Its share capital is currently valued at just over €236 billion, of which €185.2bn is held in Spain, according to Banco Sabadell's first-quarter results for 2024.

If the merger were to be accomplished, BBVA would be the dominant player, with nearly €802bn in capital worldwide, of which €452.2bn is based in Spain, the bank's most recent accounts reveal.

In total, the resulting mega-bank would hold a global share capital of €1,037bn and €637.5bn nationally.

The stock market value would reach around €73bn, putting the BBVA-Sabadell enterprise only a fraction behind Banco Santander, currently one of Spain's largest corporations.

This figure is nearly double that of the third-largest bank in Spain, CaixaBank, which has a stock market value of €37.5bn.

Worldwide, BBVA has 5,912 branches, of which 1,881 are in Spain – fewer than half, compared with the much more nationally-based Banco Santander, which has 1,203 branches in Spain out of its global total of 1,414.
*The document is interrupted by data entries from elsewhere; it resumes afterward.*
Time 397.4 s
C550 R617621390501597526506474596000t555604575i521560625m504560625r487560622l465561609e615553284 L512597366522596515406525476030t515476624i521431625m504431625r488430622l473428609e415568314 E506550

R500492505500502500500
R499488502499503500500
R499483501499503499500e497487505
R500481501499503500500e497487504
Following a merger, the resulting corporation would have 7,326 branches and 140,776 employees, of whom over 46,000 are in Spain.

 

Impact on staff

Many of these 140,776 employees will be feeling apprehensive about the results of merger negotiations, given that this type of operation usually leads to redundancies.

Whilst a number could be redeployed, and a deal may be struck with older workers allowing them to take early retirement, it is estimated that up to 4,000 jobs may disappear due to duplication – particularly in human resources, finances and treasury – and as a consequence of branch closure.

These predictions have been made by professor Ricardo Zion of the EAE Business School, based upon the result of CaixaBank's merger with the partially State-owned Bankia two years ago, when around 6,000 staff members were made redundant.